Foi a primeira obra da Clarice que eu toquei. Confesso que demorei pra conseguir ler - muitas vezes peguei o livro, li algumas páginas e acabei largando; nunca consegui passar do prolongado monólogo de Rodrigo S.M. (na verdade Clarice) sobre sua vida e sua relutância em escrever o livro. Eu achava essa parte desnecessária e ansiava pelo verdadeiro início da história.
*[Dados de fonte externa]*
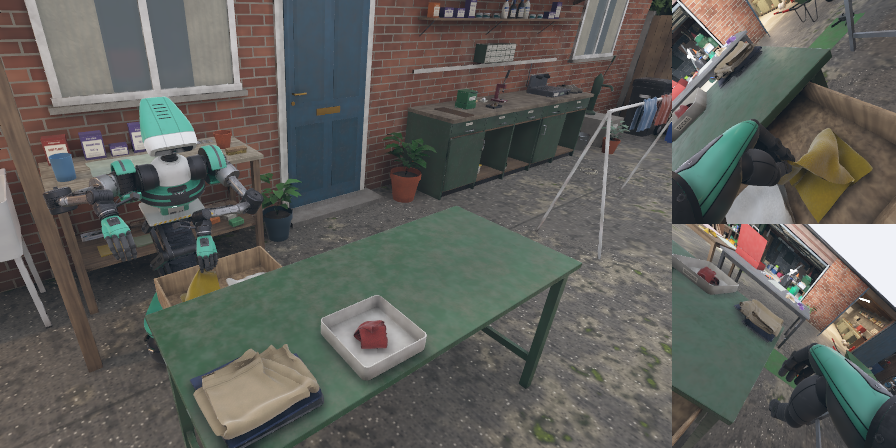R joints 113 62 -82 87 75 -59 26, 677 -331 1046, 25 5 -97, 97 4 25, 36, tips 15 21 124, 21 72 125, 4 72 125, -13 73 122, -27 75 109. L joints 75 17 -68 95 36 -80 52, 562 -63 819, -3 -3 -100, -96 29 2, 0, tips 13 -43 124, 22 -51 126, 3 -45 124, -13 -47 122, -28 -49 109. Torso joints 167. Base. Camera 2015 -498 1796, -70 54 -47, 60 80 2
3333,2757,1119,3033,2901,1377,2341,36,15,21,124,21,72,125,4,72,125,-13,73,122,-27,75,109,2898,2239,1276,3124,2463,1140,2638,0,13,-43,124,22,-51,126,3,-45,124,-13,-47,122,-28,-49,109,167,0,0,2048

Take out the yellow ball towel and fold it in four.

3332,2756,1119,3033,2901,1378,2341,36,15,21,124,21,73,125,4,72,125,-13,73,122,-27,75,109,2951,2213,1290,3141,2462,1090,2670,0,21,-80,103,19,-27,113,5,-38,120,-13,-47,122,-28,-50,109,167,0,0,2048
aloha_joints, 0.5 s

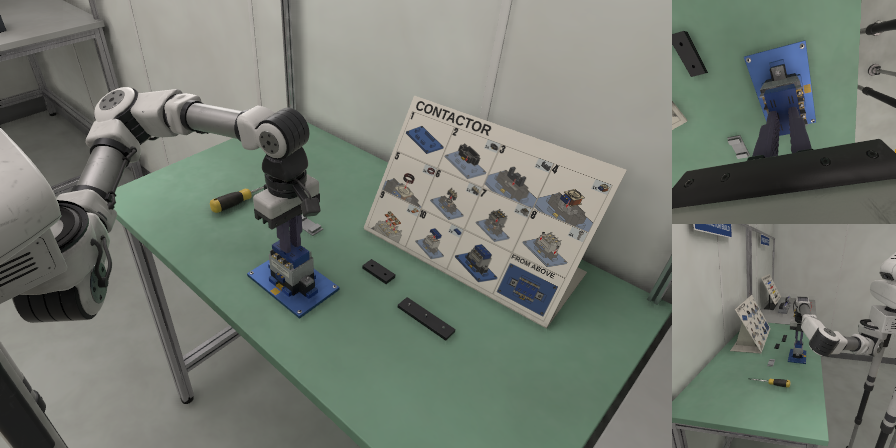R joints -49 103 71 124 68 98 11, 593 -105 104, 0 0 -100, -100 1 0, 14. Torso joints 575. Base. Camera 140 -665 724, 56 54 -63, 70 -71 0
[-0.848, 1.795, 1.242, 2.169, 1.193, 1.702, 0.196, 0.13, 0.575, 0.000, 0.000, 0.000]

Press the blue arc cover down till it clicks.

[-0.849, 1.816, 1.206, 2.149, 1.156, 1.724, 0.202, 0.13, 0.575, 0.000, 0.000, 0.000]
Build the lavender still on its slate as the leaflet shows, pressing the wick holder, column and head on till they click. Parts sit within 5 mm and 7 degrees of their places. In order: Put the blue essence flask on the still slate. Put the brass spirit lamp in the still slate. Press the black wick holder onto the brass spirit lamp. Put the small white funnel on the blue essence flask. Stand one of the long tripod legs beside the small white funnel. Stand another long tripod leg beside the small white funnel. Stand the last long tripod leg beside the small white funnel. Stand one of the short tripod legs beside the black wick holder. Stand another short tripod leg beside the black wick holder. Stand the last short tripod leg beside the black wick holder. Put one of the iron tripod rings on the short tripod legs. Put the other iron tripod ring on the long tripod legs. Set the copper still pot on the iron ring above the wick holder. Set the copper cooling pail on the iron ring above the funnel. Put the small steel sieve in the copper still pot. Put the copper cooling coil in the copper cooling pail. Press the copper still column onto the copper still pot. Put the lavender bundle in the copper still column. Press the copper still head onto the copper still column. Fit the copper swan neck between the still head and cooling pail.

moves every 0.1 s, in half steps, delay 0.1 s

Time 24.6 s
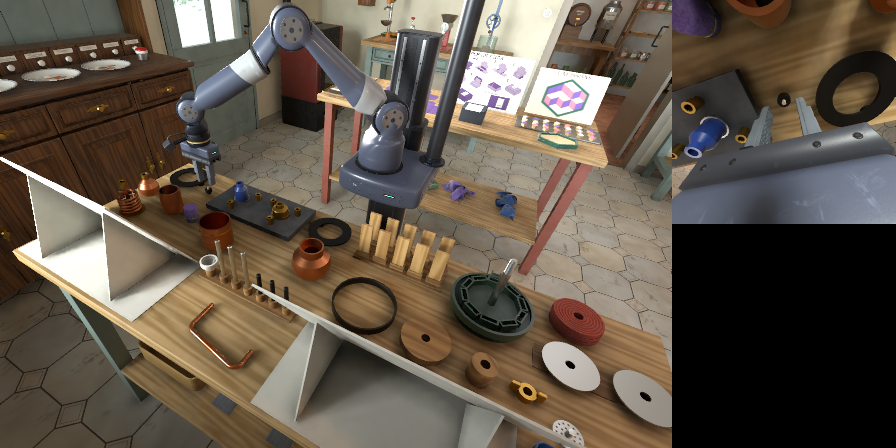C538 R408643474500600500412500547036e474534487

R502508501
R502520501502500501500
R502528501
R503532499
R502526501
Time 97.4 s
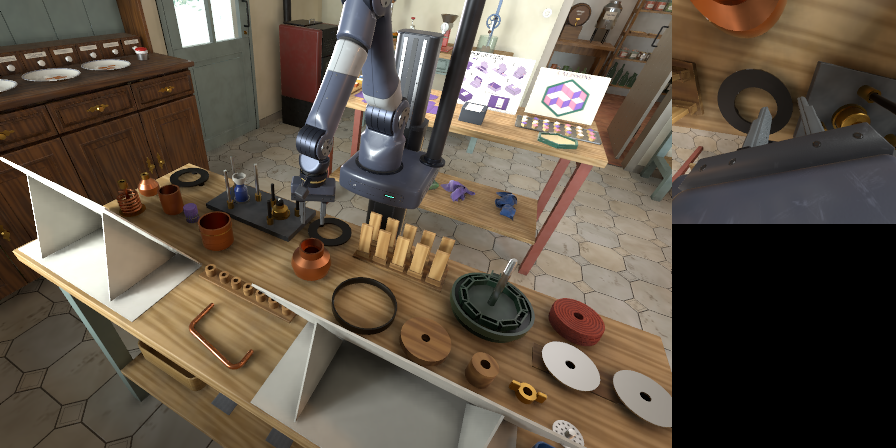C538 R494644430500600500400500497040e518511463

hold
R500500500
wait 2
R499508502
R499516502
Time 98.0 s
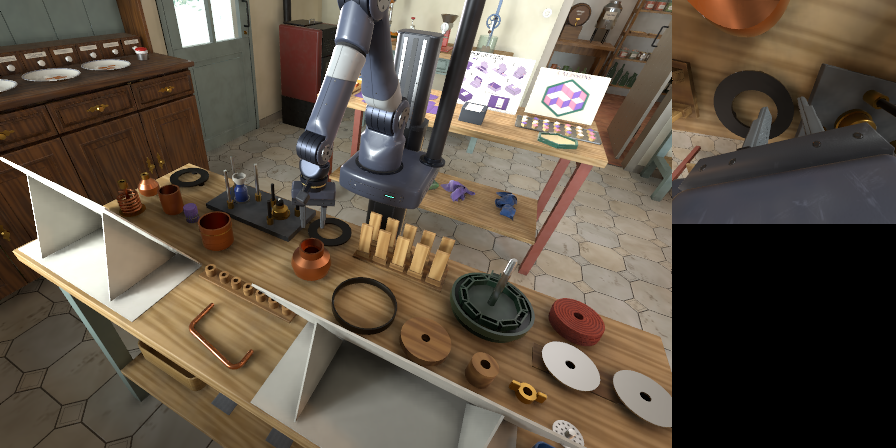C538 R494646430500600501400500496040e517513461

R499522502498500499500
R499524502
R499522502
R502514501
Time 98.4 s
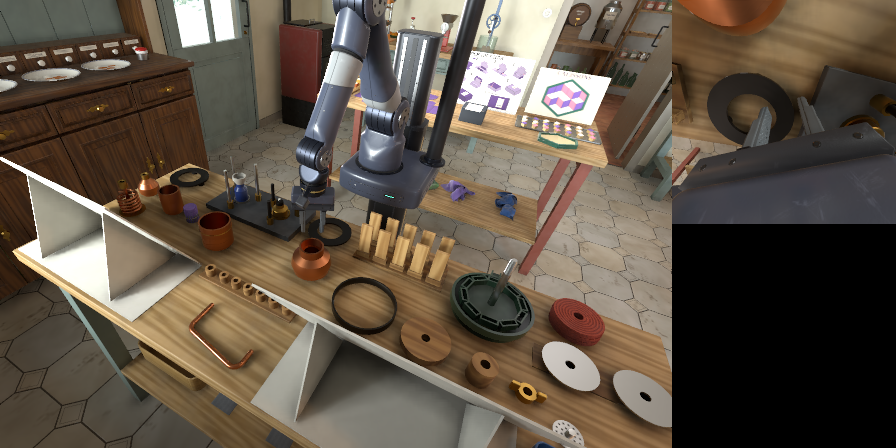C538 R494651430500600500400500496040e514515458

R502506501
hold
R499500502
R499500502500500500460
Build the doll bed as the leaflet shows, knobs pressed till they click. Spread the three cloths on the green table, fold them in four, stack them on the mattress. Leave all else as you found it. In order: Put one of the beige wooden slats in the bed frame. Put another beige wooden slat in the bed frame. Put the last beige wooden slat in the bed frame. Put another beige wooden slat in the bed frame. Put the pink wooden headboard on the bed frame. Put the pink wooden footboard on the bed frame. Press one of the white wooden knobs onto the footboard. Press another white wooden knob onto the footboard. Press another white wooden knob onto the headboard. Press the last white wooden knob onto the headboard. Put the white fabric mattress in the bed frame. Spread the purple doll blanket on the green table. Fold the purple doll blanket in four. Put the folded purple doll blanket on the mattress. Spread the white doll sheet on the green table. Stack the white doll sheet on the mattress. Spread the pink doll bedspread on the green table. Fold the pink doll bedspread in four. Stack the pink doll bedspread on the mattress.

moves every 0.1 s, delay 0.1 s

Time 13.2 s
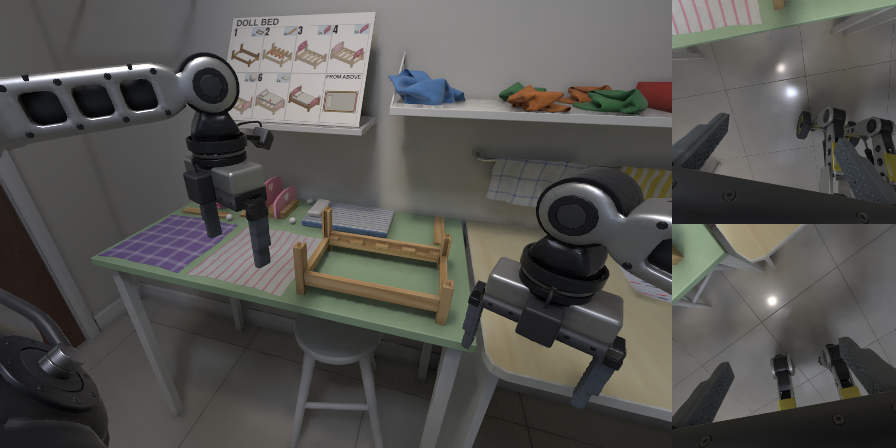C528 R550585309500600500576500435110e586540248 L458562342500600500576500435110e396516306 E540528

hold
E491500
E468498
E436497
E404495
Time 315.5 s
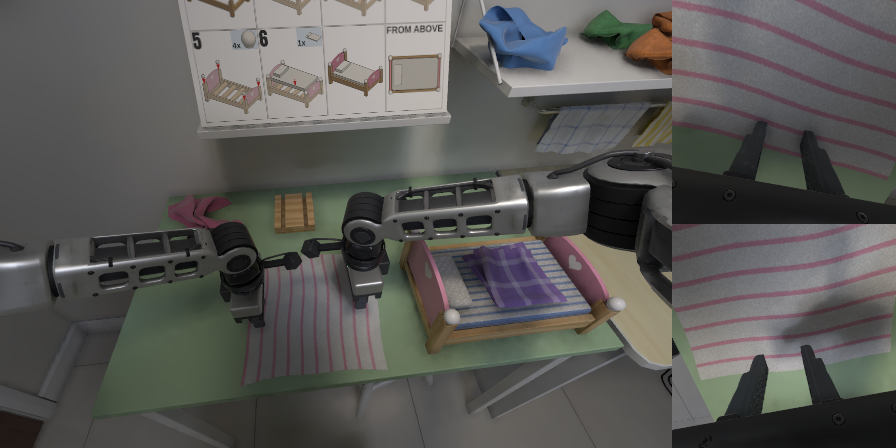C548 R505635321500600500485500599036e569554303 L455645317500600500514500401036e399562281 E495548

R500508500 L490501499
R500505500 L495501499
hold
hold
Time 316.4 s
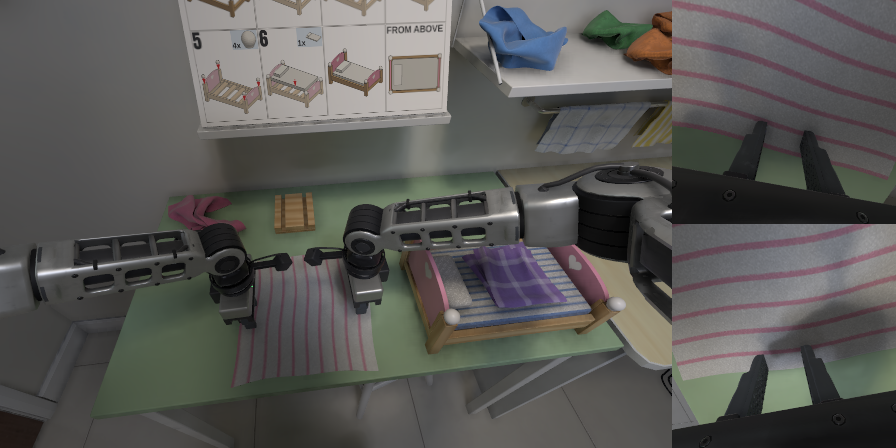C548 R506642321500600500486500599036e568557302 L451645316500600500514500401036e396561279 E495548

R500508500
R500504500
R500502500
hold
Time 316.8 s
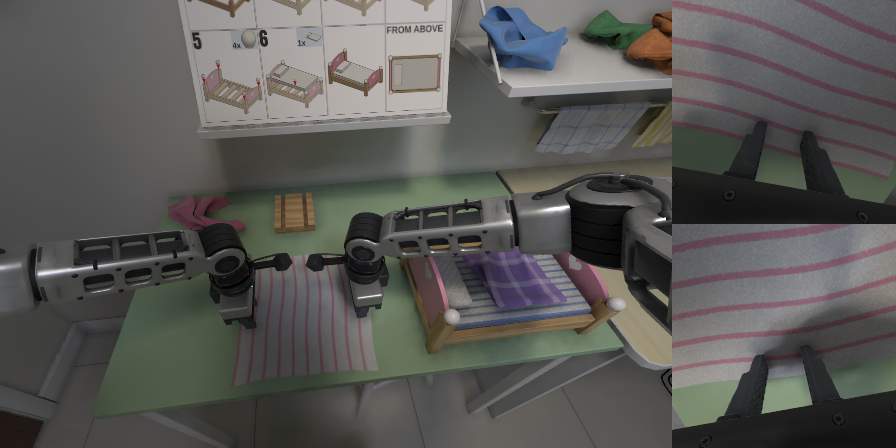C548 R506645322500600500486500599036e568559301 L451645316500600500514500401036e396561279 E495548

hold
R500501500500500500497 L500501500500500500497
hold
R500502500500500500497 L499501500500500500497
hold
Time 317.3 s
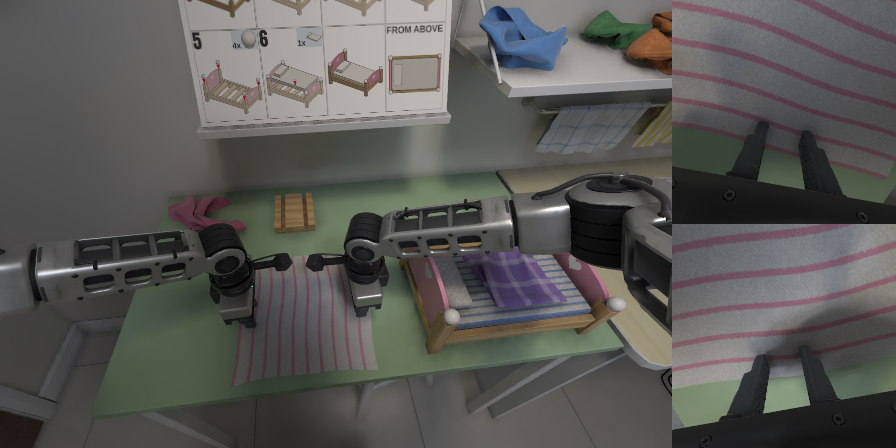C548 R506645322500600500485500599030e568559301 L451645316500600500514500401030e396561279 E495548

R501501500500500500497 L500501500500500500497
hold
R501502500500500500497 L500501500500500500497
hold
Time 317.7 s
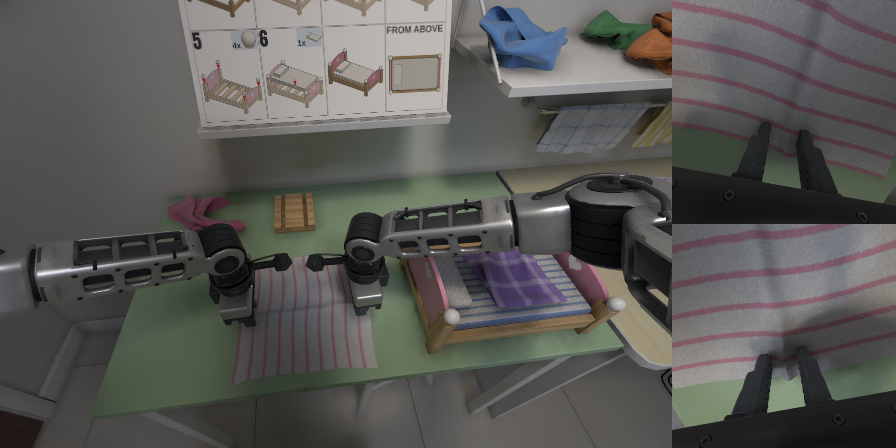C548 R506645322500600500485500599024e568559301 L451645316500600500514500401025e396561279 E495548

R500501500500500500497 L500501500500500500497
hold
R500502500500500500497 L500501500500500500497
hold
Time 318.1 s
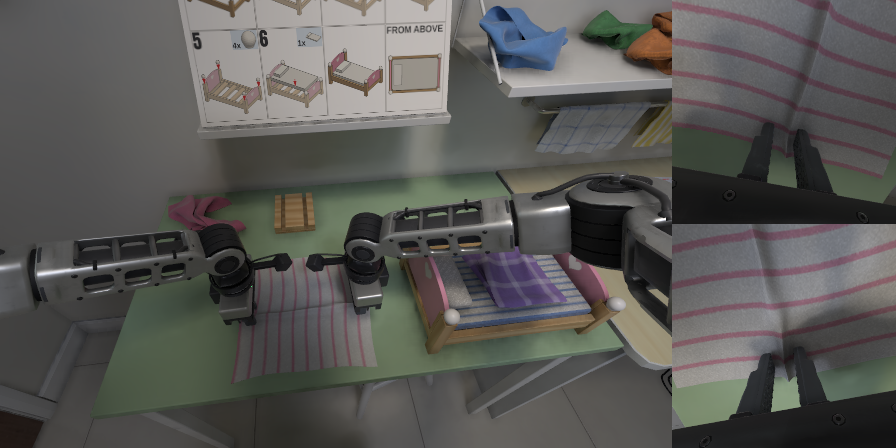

Bem, li o livro agora e vejo o quão importante essa parte foi. O narrador Rodrigo S.M. não se limita a somente narrar os fatos, mas constantemente opina e comenta sobre a história - seja pra rechaçar a protagonista, para demonstrar a ela afeto ou até para falar sobre suas semelhanças com ela. Evidentemente Clarice se espelhou em Macabéa de uma forma ou outra. E falando em Macabéa, tantas páginas de caracterização da personagem valeram a pena, raramente eu me simpatizo tanto com um personagem quanto eu me simpatizei com Macabéa e sua história tragicômica. Clarice Lispector tem um jeito muito peculiar de escrever, o qual leva tempo para se acostumar, mas toda essa estranheza vale a pena no fim. Clarice transforma palavra em arte, sua língua é popular e flúida, mas ao mesmo tempo carrega consigo um leque imensurável de emoções. É uma leitura estranha a princípio, mas que com certeza valeu a pena.